Biden’s propensity to perform and encore of the Potomac twostep knows no bounds, as in June the President proclaimed that any beneficial precedents to citizens or progress achieved the in theater of environmental rights would at best be revisited, or at worst be reversed. Ironically, most hardline Democrats calling the implementation of the Green New Deal in shaping society to be ultra-efficient to a pathological impasse are oblivious to the laws of thermodynamics, and while Biden, AOC and Bernie champion a magical mechanism never stops running, two wrongs don’t make a right, as the continental divide in their mountainous topography of waste is the only that is continuing to grow towards the heavens.
In the cyclical nature of politics, the (Mississippi) Dusky gopher frog will soon be replaced by the Lesser prairie chicken, a ground foraging bird species that resembles a grouse. With a range that allegedly includes areas in New Mexico, Colorado, Texas, Oklahoma and Kansas, depending on the source, the caveat is that the “misnamed chicken” is already being exploited by special interest groups and politicians who oppose the current and future development of oil drilling and piping infrastructure. And this bird represents their contingency plan in role playing the neighborhood totalitarian bully.
One of the key stipulations of Obama’s militarized Endangered Species Act, afforded the government power to halt the pursuit of certain natural resources under the guise of perceived harm towards species listed as threatened or endangered.
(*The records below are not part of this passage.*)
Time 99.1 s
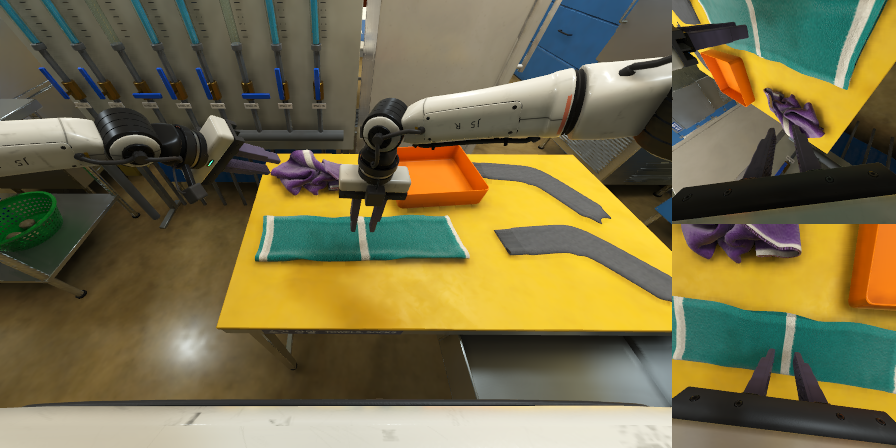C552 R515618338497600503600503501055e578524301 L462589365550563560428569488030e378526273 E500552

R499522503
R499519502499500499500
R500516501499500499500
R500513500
Of course, the Lesser prairie chicken, is hovering in bureaucratical purgatory as the bird was at one time listed as endangered, but legal battles have left the distinction as uncertain in potentially halting improvement on any lands within what the feds perceive the specie’s sphere of influence until the legal status is resolved.
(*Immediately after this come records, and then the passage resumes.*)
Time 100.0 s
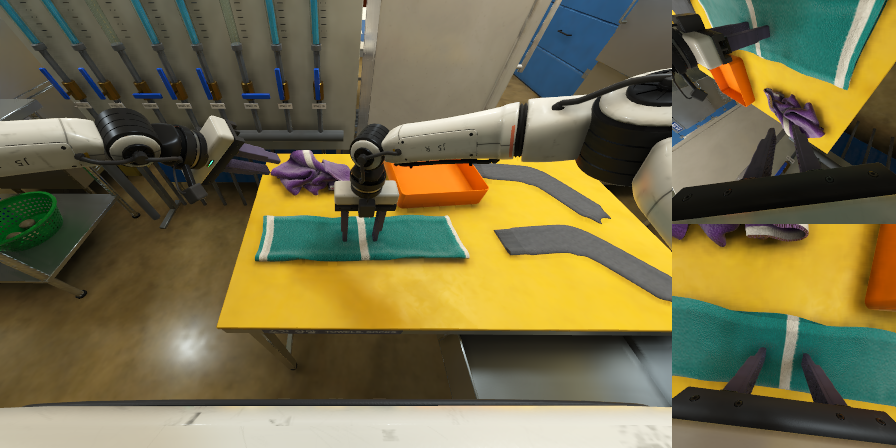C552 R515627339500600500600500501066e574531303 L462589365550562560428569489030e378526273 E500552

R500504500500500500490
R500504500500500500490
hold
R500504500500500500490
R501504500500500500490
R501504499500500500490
As expected, Biden’s handlers are going after private property owners and firearms with an impassioned campaign that may derail the entire legal system from superior court all the way to the think tank directed by Clarence Thomas, in unraveling the pending carnage. At least the Lesser prairie chicken, unlike the (Mississippi) Ducky gopher frog, has endless possibilities to be intertwined with the branding of fast food franchises such as Chick-fil-A should the powers at be choose the slam dunk opportunity to make a sizable impression and preach politics with a heaping side of fries.